19. Pero veamos, ¡oh alma
mía!, si el tiempo presente puede ser largo; porque se te ha dado poder sentir y
medir las duraciones. ¿Qué me respondes? ¿Cien años presentes son acaso un
tiempo largo? Mira primero si pueden estar presentes cien años. Porque si se
trata del primer año, es presente; pero los noventa y nueve son futuros, y, por
tanto, no existen todavía; pero si estamos en el segundo, ya tenemos uno
pretérito, otro presente, y los restantes, futuros. Y así de cualquiera de cada
uno de los años medios de este numero centenario que tomemos como presente todos
los anteriores a él serán pasados; todos los que vengan después de él, futuros.

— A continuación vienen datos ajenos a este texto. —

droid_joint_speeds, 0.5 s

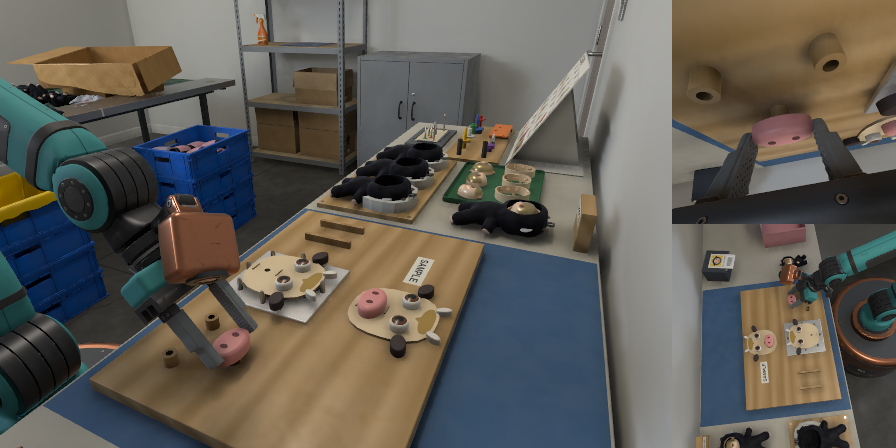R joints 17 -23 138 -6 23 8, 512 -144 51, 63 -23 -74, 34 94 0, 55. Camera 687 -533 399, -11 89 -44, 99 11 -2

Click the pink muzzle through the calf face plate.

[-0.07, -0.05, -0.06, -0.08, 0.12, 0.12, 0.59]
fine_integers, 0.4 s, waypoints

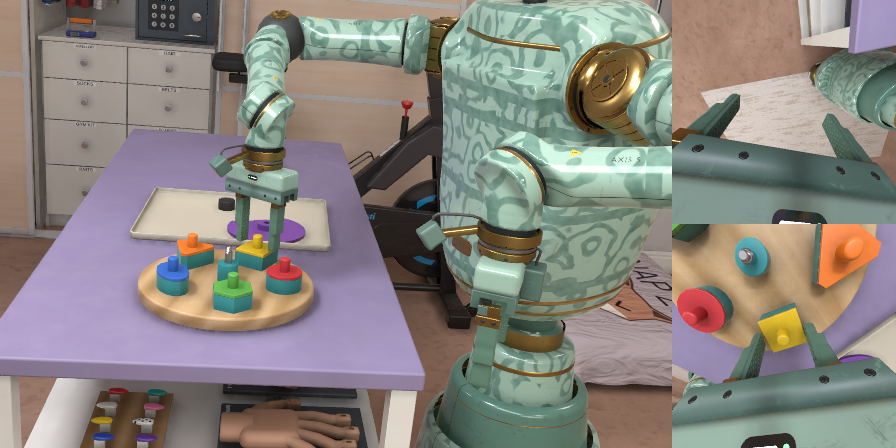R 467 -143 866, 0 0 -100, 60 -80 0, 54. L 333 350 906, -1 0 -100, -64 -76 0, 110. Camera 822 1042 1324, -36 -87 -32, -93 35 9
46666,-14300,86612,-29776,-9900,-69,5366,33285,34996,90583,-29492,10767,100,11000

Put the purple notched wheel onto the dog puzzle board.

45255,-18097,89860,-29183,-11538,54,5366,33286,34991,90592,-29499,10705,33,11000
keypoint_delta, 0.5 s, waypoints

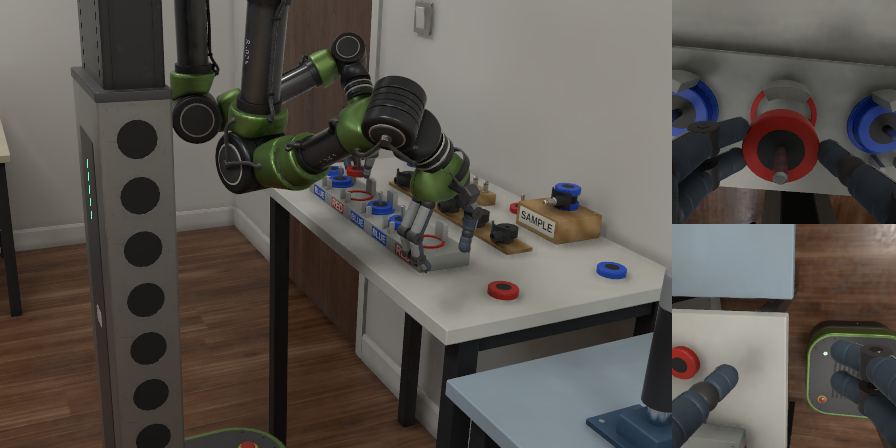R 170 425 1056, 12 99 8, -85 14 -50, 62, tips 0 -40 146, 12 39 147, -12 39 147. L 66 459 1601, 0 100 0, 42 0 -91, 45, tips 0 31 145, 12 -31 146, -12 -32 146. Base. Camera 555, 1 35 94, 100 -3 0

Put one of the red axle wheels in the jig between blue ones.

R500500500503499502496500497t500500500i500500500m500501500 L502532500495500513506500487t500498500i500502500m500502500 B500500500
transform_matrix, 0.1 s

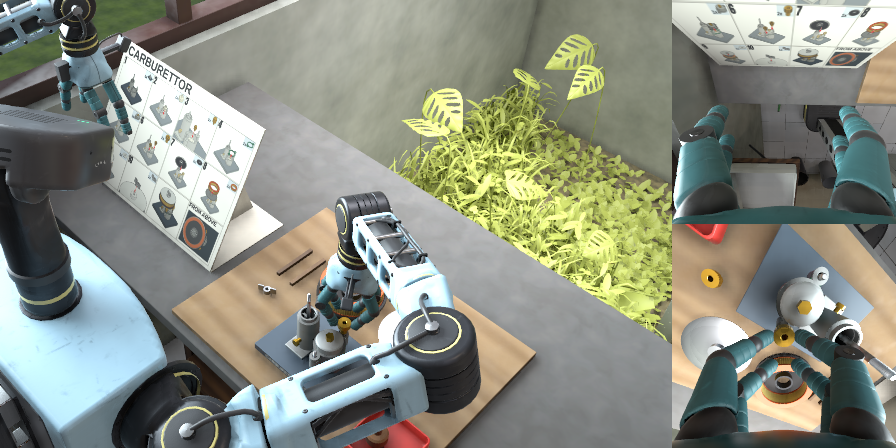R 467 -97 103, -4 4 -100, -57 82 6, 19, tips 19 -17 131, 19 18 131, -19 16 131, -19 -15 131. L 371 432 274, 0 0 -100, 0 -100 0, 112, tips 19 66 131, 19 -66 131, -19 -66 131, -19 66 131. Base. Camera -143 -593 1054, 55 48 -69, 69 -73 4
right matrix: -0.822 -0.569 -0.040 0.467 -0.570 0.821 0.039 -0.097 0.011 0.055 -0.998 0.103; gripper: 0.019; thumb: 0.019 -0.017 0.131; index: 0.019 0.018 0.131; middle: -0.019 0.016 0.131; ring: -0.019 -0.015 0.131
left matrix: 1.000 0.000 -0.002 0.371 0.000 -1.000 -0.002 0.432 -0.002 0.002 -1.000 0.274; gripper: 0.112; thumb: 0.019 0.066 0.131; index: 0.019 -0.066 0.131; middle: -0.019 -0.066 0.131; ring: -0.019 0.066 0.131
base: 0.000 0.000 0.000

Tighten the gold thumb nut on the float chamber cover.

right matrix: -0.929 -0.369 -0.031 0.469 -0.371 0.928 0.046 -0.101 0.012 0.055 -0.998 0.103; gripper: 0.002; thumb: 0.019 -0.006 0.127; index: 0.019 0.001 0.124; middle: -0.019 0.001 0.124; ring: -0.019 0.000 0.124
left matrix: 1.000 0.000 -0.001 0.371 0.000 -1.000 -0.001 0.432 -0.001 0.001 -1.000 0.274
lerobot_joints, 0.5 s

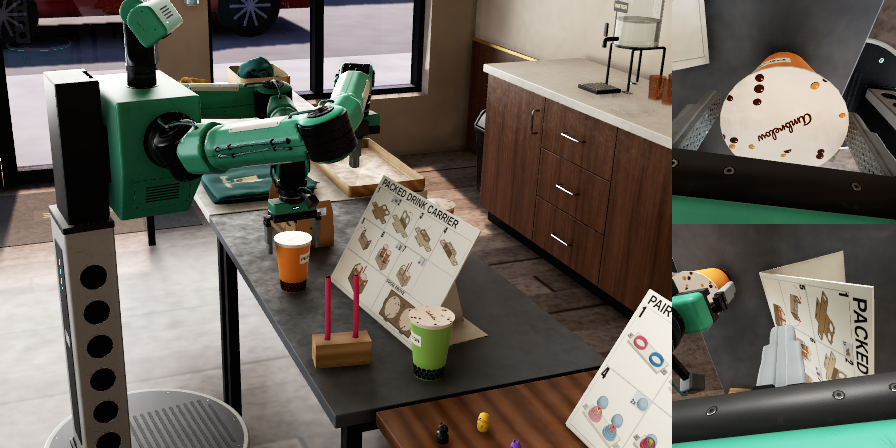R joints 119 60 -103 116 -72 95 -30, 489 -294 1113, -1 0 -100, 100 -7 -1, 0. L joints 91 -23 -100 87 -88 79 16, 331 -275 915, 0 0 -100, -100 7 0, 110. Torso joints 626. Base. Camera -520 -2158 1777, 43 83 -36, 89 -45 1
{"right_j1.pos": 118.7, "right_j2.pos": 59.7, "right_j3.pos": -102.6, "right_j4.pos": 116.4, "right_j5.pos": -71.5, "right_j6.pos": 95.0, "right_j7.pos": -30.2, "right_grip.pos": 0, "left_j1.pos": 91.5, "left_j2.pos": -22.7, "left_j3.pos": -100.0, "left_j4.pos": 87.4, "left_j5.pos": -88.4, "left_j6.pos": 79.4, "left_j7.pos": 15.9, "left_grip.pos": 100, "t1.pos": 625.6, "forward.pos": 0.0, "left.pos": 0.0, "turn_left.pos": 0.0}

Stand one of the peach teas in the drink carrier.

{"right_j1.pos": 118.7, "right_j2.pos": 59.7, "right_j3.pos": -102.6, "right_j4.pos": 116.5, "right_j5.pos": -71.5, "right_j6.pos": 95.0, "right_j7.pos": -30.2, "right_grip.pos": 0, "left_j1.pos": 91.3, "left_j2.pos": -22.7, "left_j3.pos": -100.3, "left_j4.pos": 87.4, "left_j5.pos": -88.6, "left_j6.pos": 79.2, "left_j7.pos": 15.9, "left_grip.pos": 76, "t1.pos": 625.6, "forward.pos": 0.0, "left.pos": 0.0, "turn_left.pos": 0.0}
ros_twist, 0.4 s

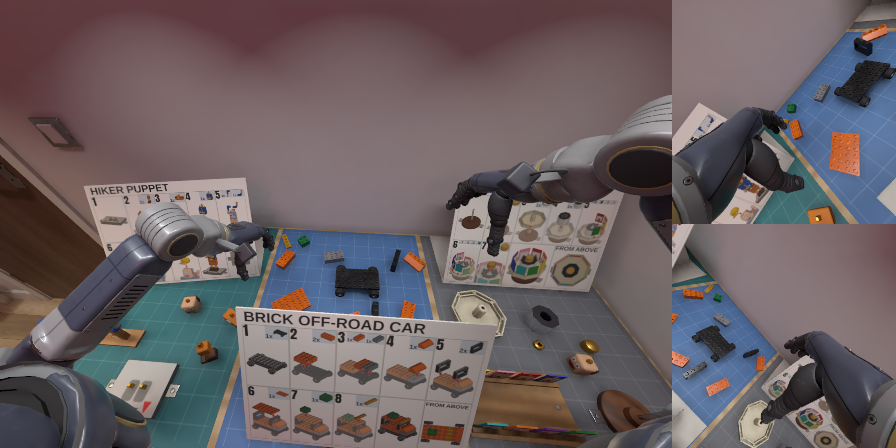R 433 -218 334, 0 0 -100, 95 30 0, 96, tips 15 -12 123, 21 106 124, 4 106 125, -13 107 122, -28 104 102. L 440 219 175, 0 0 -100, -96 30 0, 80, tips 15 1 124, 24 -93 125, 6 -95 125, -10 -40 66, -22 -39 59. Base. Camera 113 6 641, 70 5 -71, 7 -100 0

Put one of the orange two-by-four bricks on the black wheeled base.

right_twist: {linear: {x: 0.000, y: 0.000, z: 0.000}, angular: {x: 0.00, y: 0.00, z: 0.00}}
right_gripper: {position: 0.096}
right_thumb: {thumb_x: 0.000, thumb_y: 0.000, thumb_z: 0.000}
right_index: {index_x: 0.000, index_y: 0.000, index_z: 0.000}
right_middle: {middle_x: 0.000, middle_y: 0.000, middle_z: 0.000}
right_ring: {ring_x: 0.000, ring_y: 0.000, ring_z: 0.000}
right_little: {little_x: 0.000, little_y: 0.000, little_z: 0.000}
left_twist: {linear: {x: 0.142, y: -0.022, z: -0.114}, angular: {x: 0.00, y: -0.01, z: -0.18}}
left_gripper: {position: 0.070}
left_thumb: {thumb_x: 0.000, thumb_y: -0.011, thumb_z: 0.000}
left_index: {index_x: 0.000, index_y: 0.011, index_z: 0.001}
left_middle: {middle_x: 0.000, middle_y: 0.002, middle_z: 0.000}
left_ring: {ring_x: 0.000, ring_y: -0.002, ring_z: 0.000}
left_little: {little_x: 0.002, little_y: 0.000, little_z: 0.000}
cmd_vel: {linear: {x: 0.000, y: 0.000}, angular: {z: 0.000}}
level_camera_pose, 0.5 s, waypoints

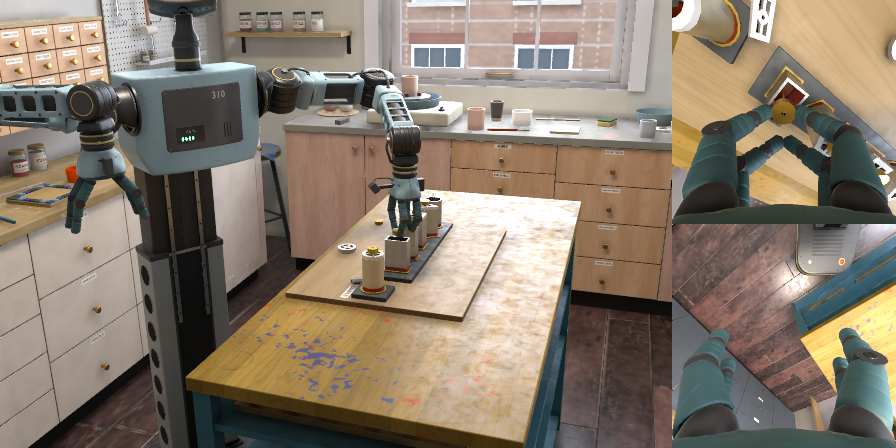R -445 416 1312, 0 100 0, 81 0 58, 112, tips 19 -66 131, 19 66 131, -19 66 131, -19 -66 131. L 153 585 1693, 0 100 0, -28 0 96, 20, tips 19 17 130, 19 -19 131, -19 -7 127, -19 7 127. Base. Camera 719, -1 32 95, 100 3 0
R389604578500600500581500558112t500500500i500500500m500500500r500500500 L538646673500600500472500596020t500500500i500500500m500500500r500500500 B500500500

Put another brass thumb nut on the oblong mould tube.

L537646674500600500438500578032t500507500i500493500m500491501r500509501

Por todo lo cual no pueden ser presentes los cien años.
Pero veamos si aun el año
que se toma es presente. En efecto si de él el primer mes es presente, los
restantes son futuros; si se trata del segundo, ya el primero es pasado, y los
restantes no son aún. Luego ni aun el año en cuestión es todo presente; y si no
es todo presente, no es el año presente; porque el año consta de doce meses, de
los cuales cualquier mes que se tome es presente siendo los restantes pasados o
futuros.
Pero es que ni el mes que
corre es todo presente, sino un día. Porque si lo es el primero, los restantes
son futuros; si es el ultimo, los restantes son pasados; si alguno de los
intermedios, unos serán pasados, otros futuros.
20. He aquí el tiempo
presente -el único que hallamos debió llamarse largo-, que apenas si se reduce
al breve espacio de un día. Pero discutamos aún esto mismo. Porque ni aun el día
es todo él presente. Compónese éste, en efecto, de veinticuatro horas entre las
nocturnas y diurnas, de las cuales la primera tiene como futuras las restantes,
y la última como pasadas todas las demás, y cualquiera de las intermedias tiene
delante de ella pretéritas y después de ella futuras. Pero aun la misma hora
está compuesta de partículas fugitivas, siendo pasado lo que ha transcurrido de
ella, y futuro lo que aún le queda.
Si, pues, hay algo de tiempo
que se pueda concebir como indivisible en partes, por pequeñísimas que éstas
sean, sólo ese momento es el que debe decirse presente; el cual, sin embargo,
vuela tan rápidamente del futuro al pasado, que no se detiene ni un instante
siquiera. Porque, si se detuviese, podría dividirse en pretérito y futuro, y el
presente no tiene espacio ninguno.
¿Dónde está, pues, el tiempo
que llamamos largo? ¿Será acaso el futuro? Ciertamente que no podemos decir de
éste que es largo, porque todavía no existe qué sea largo; sino decimos que será
largo; y si fuese largo, cuando saliendo del futuro, que todavía no es,
comenzare a ser y fuese hecho presente para poder ser largo, ya clama el tiempo
presente, con las razones antedichas, que no puede ser largo.
CAPITULO XVI
21. Y, sin embargo, Señor,
sentimos los intervalos de los tiempos y los comparamos entre sí, y decimos que
unos son más largos y otros más breves. También medimos cuánto sea más largo o
más corto aquel tiempo que éste, y decimos que éste es doble o triple y aquél
sencillo, o que éste es tanto como aquél. Ciertamente nosotros medimos los
tiempos que pasan cuando sintiéndolos los medimos; mas los pasados, que ya no
son, o los futuros, que todavía no son, ¿quién los podrá medir? A no ser que se
atreva alguien a decir que se puede medir lo que no existe.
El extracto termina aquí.